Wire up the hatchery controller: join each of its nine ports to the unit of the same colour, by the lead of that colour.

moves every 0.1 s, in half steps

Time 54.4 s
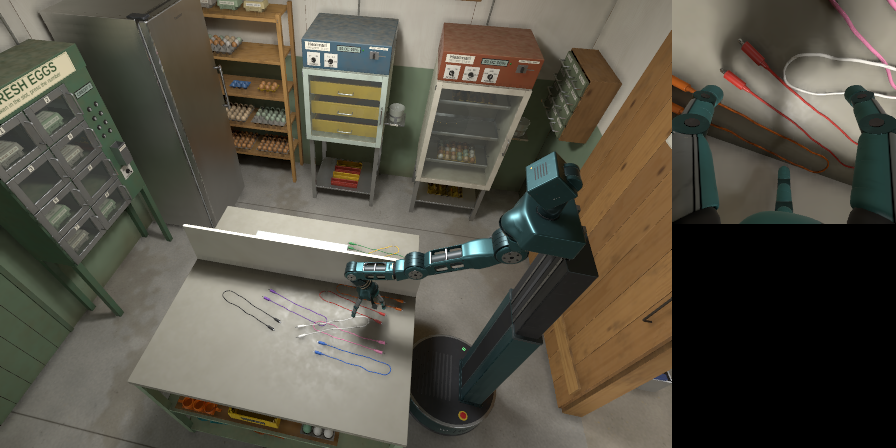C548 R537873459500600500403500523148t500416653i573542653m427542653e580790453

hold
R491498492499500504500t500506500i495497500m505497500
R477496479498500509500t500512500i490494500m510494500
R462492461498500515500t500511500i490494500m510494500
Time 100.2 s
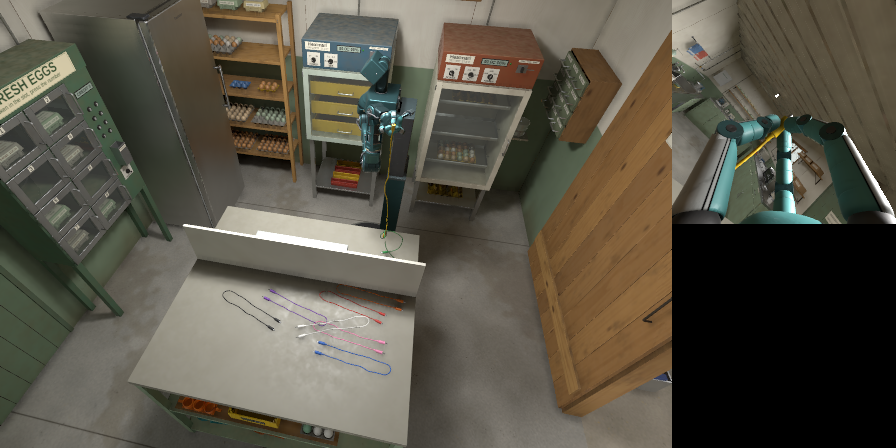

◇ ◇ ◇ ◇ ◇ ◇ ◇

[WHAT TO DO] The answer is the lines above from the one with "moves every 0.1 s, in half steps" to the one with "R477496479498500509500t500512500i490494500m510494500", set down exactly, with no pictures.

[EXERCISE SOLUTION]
moves every 0.1 s, in half steps

Time 54.4 s
C548 R537873459500600500403500523148t500416653i573542653m427542653e580790453

hold
R491498492499500504500t500506500i495497500m505497500
R477496479498500509500t500512500i490494500m510494500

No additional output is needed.